Here is the output of running ant hadoop-log-analyzer from the command line (edited for readability by removing dates from the logs).

 1
 2
 3
 4
 5
 6
 7
 8
 9
10
11
12
13
14
15
16
17
18
19
20
21
22
23
24
25
26
27
28
29
30
31
32
33
34
35
36
37
38
39
40
41
hadoop-log-analyzer:
     [exec] jvm.JvmMetrics: Initializing JVM Metrics with \
       processName=JobTracker, sessionId=
     [exec] mapred.FileInputFormat: Total input paths to process : 5
     [exec] mapred.JobClient: Running job: job_local_1
     [exec] mapred.MapTask: numReduceTasks: 1
     [exec] mapred.LocalJobRunner: \
       file:~/myapp/src/main/resources/access_logs/access_log.3:0+118794
     [exec] mapred.TaskRunner: Task 'map_0000' done.
     [exec] mapred.MapTask: numReduceTasks: 1
     [exec] mapred.LocalJobRunner: \
       file:~/myapp/src/main/resources/access_logs/access_log.4:0+3811
     [exec] mapred.TaskRunner: Task 'map_0001' done.

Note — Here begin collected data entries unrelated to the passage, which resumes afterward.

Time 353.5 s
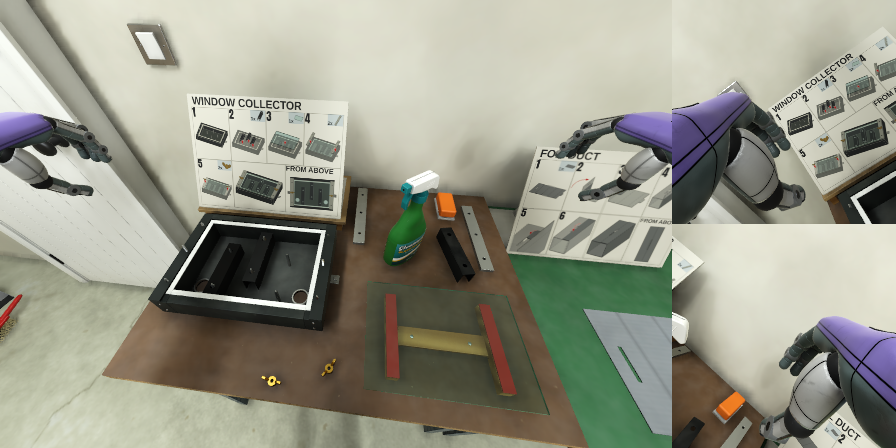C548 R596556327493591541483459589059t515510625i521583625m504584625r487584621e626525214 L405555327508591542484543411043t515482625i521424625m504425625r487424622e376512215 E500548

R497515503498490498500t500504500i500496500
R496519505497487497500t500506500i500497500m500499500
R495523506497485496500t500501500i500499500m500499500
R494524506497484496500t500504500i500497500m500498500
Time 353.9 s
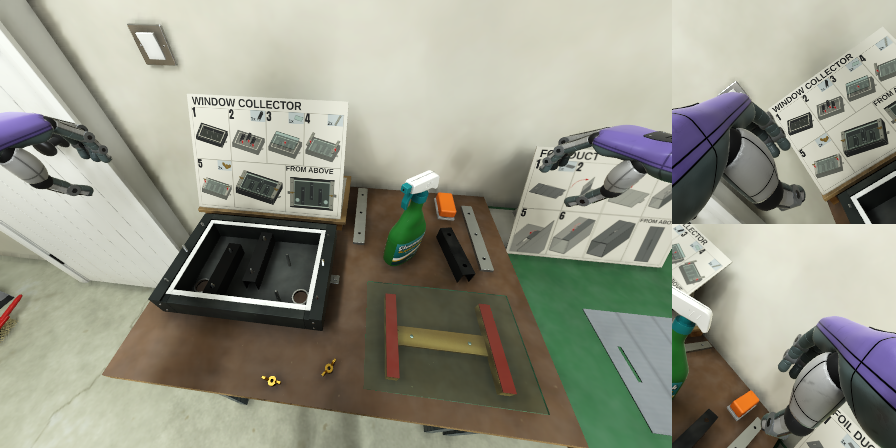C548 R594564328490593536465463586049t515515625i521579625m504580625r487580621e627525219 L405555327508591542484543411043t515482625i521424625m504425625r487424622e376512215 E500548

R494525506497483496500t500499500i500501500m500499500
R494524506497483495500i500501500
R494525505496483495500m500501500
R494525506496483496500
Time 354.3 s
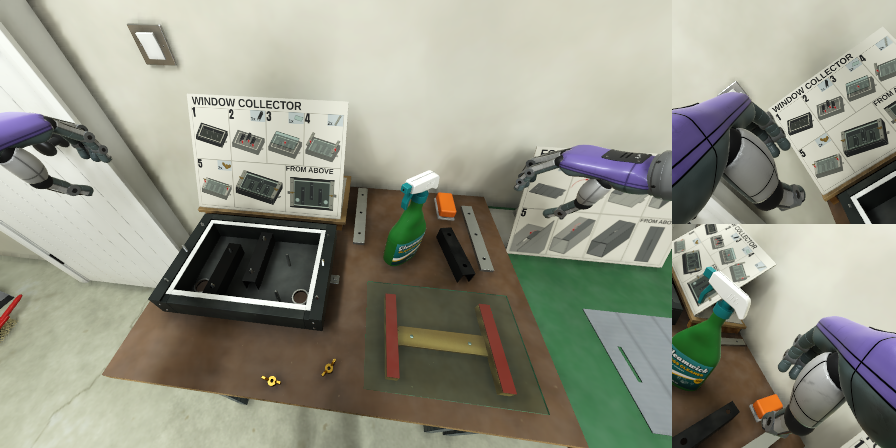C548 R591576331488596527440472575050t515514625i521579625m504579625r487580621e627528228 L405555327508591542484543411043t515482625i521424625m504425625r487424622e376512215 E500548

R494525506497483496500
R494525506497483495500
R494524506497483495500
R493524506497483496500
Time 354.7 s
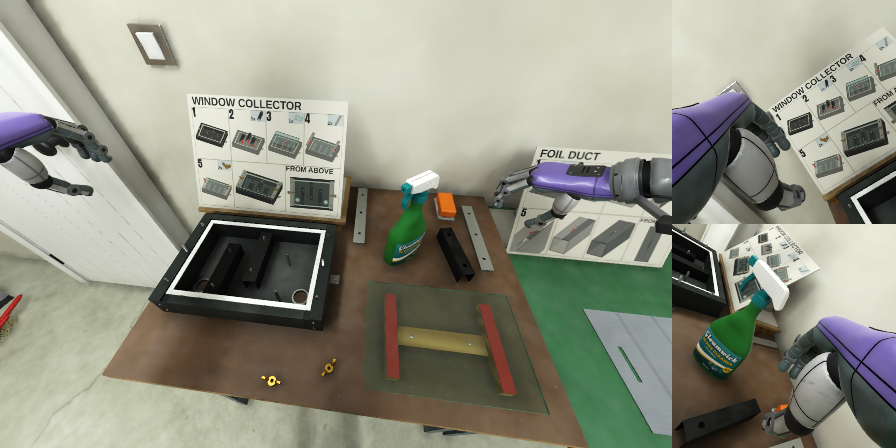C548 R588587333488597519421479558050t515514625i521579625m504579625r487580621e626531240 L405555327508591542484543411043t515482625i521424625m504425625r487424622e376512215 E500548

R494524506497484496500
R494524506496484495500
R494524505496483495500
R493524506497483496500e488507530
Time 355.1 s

     [exec] mapred.MapTask: numReduceTasks: 1
     [exec] mapred.LocalJobRunner: \
       file:~/myapp/src/main/resources/access_logs/access_log:0+446816
     [exec] mapred.TaskRunner: Task 'map_0002' done.
     [exec] mapred.MapTask: numReduceTasks: 1
     [exec] mapred.LocalJobRunner: \
       file:~/myapp/src/main/resources/access_logs/access_log.2:0+99752
     [exec] mapred.TaskRunner: Task 'map_0003' done.

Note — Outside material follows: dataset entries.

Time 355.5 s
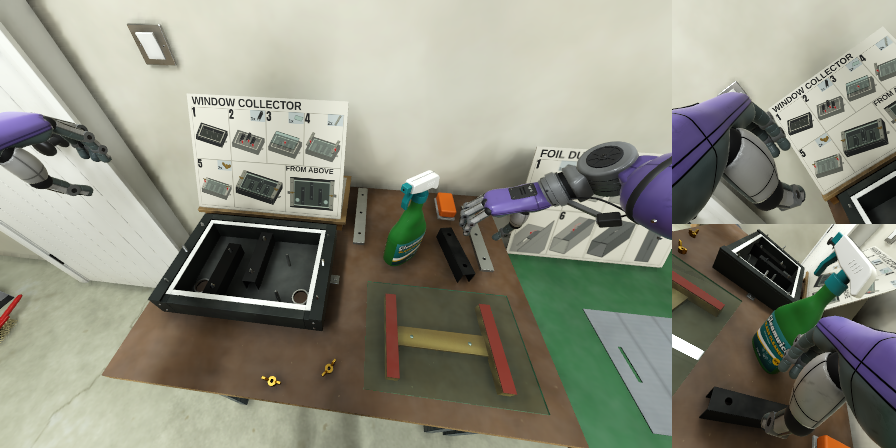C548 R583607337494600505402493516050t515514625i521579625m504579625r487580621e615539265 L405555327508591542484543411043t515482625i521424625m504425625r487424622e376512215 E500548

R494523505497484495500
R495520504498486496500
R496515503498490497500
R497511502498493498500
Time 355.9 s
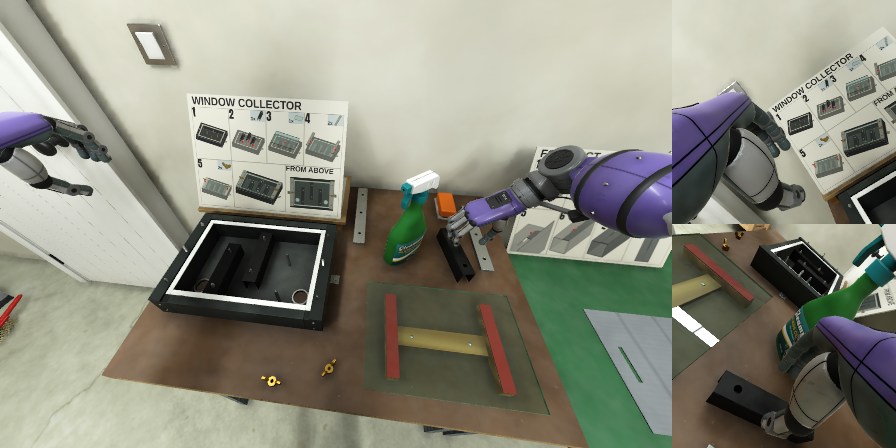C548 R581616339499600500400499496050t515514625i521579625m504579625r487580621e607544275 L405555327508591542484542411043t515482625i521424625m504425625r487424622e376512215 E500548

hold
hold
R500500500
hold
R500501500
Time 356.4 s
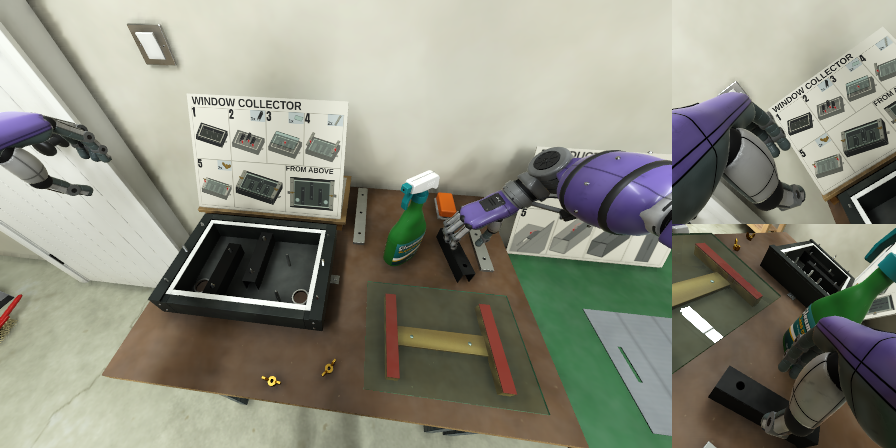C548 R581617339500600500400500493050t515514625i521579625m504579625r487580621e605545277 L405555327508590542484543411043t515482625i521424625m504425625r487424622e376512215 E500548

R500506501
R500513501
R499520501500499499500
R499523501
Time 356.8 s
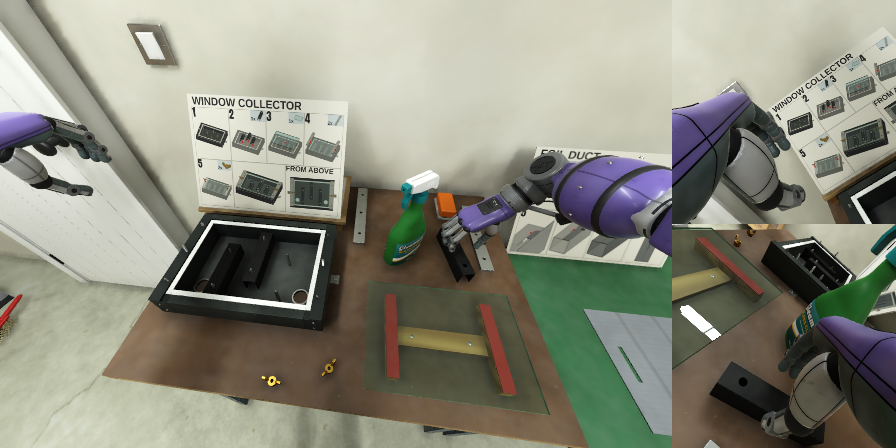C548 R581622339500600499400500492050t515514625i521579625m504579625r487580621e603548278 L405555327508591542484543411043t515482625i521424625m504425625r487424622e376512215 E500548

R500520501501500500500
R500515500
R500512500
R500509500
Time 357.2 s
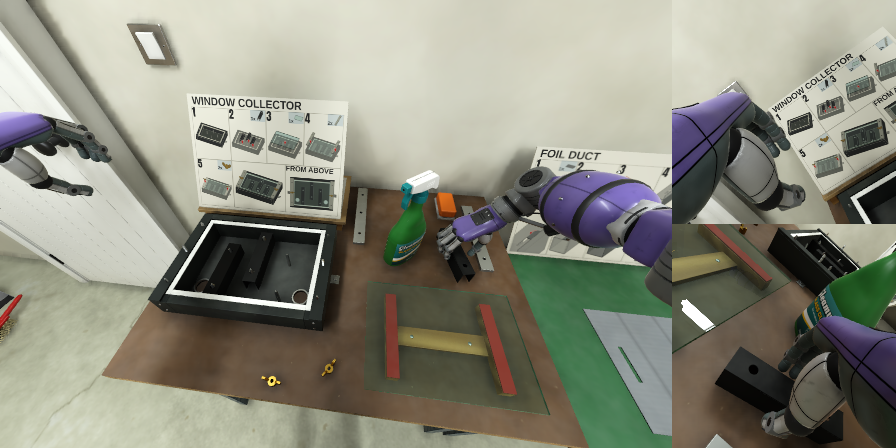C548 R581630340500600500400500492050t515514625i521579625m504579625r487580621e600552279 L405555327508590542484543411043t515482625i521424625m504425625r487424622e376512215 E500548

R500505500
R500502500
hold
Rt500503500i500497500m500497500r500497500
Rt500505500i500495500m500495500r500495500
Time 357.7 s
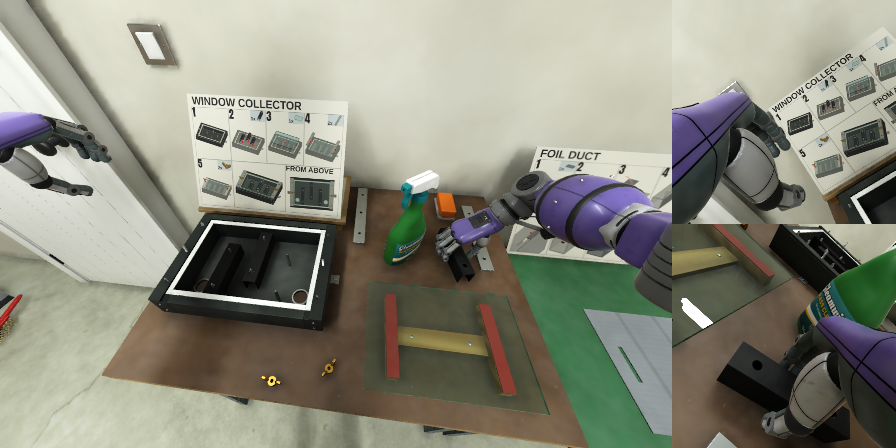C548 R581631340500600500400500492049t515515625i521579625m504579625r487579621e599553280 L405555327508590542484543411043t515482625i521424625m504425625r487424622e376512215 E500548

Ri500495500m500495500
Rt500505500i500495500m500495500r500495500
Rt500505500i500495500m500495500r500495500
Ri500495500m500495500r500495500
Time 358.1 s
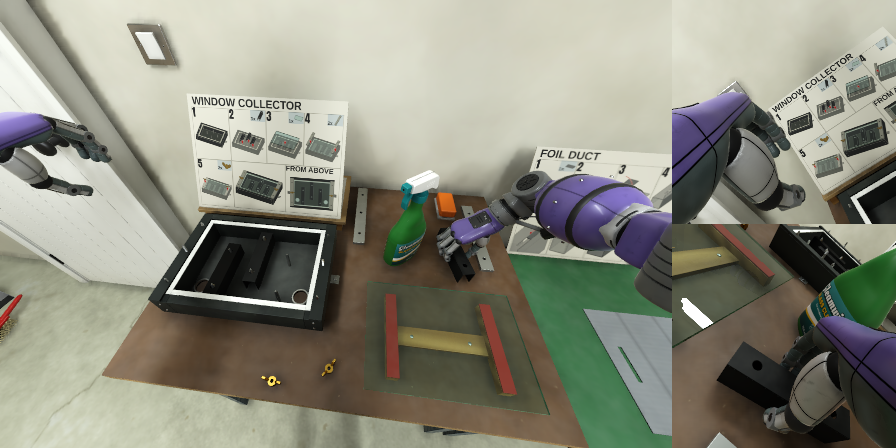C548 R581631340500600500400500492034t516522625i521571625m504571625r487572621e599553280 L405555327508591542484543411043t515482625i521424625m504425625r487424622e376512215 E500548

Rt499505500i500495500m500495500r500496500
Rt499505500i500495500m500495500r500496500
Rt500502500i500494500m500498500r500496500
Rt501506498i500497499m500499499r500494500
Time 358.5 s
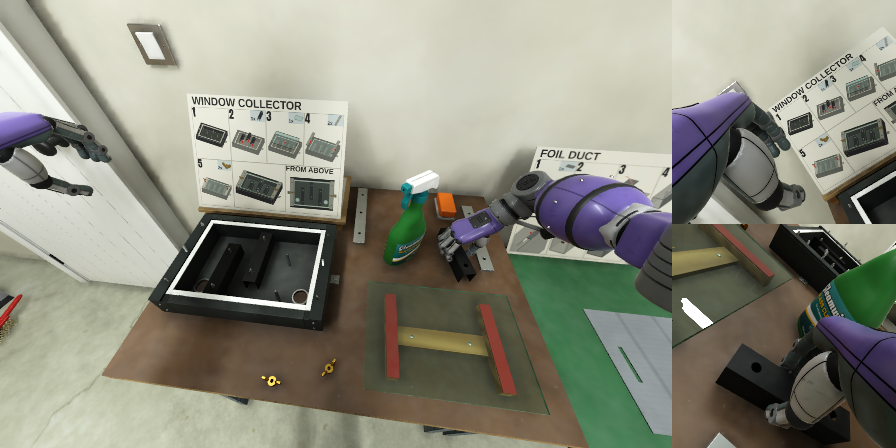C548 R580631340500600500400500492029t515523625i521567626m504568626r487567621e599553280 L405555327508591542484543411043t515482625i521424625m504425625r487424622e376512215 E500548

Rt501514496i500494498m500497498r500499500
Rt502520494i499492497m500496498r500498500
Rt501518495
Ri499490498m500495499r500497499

     [exec] mapred.MapTask: numReduceTasks: 1
     [exec] mapred.LocalJobRunner: \
       file:~/myapp/src/main/resources/access_logs/access_log.1:0+36810
     [exec] mapred.TaskRunner: Task 'map_0004' done.
     [exec] mapred.LocalJobRunner: reduce > reduce
     [exec] mapred.TaskRunner: Task 'reduce_mglk8q' done.

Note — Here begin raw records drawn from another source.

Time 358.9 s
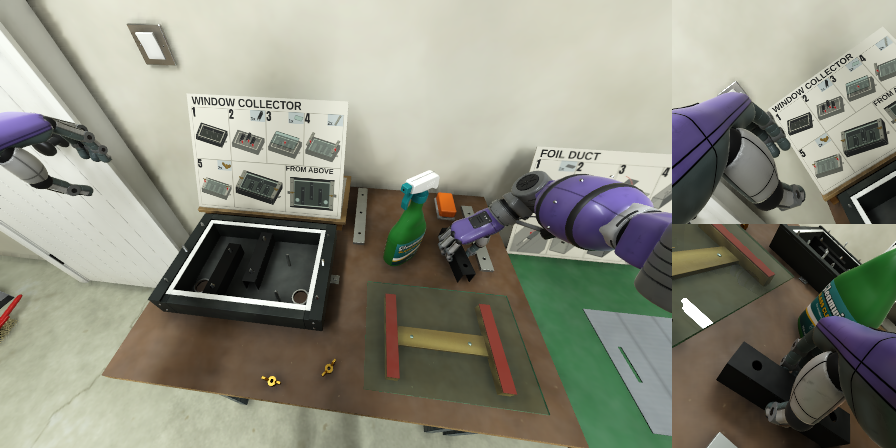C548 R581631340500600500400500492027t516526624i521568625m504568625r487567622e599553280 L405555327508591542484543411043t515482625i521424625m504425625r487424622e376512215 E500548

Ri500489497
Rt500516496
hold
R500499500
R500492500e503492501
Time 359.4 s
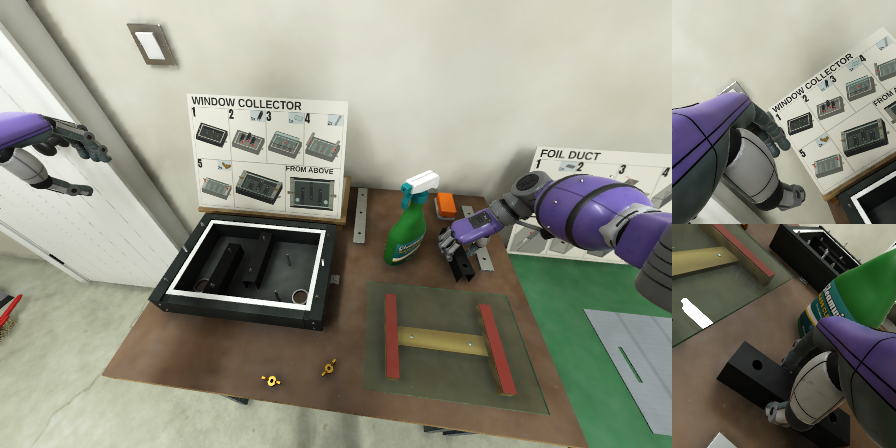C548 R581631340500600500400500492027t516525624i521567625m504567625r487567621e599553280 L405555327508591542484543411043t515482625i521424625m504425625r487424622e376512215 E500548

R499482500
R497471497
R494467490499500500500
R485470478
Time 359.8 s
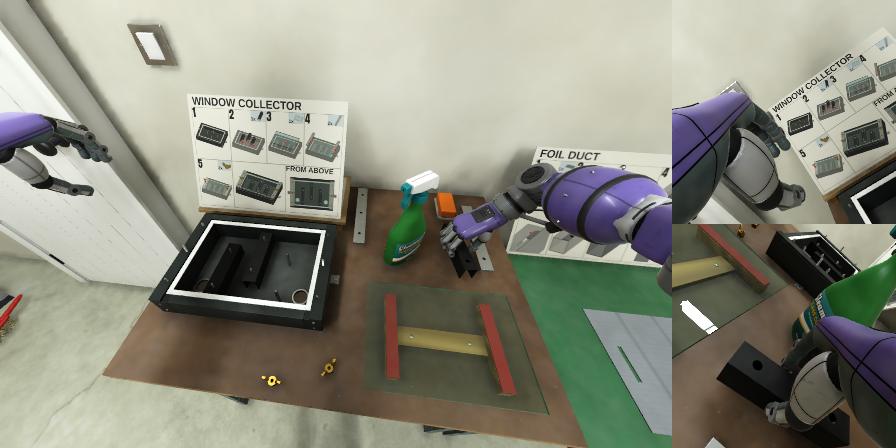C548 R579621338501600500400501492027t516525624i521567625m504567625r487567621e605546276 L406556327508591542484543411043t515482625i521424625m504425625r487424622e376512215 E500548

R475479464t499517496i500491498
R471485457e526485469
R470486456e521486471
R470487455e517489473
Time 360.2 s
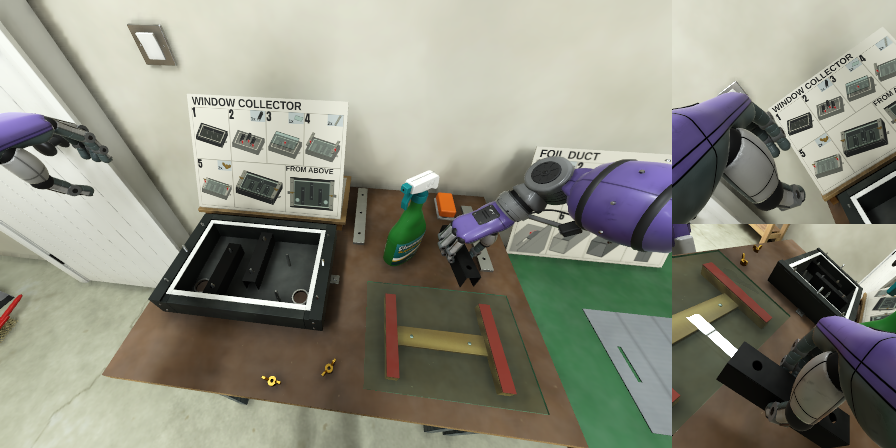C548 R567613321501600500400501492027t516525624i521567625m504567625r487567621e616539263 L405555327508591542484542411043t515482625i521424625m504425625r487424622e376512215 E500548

     [exec] mapred.TaskRunner: Saved output of task \
       'reduce_mglk8q' to file:~/myapp/src/main/resources/access_log_outputs
     [exec] mapred.JobClient: Job complete: job_local_1
     [exec] mapred.JobClient: Counters: 9
     [exec] mapred.JobClient:   Map-Reduce Framework
     [exec] mapred.JobClient:     Map input records=2661
     [exec] mapred.JobClient:     Map output records=186
     [exec] mapred.JobClient:     Map input bytes=705983
     [exec] mapred.JobClient:     Map output bytes=3381
     [exec] mapred.JobClient:     Combine input records=186
     [exec] mapred.JobClient:     Combine output records=34
     [exec] mapred.JobClient:     Reduce input groups=31
     [exec] mapred.JobClient:     Reduce input records=34
     [exec] mapred.JobClient:     Reduce output records=31

Output is in the output directory in a file called part-0000, and here are a few lines from it to show what it looks like. In a full clustered system, we would be able to use the Partitioner to partition the pairs and the singletons into two Reducers so they will be distinct chunks.

1
2
3
4
5
6
7
8
9
asthma  6
breast  7
breast,cancer   7
cancer  18
diabetes        3
diaries 1
diaries,headache        1
disease 6
...

So thats pretty much it. The MapReduce style is a very powerful mechanism that allows average developers with domain expertise to write code that can be run within a framework, such as Hadoop, on large clusters to parallelize the computation. So its worth knowing, especially if you need to write batch programs that run on large data sets. I believe that I now understand enough about Hadoop to be able to use it effectively, and have reached a stage where I can pick up what I don't know. I hope this article has helped you in a similar way as well.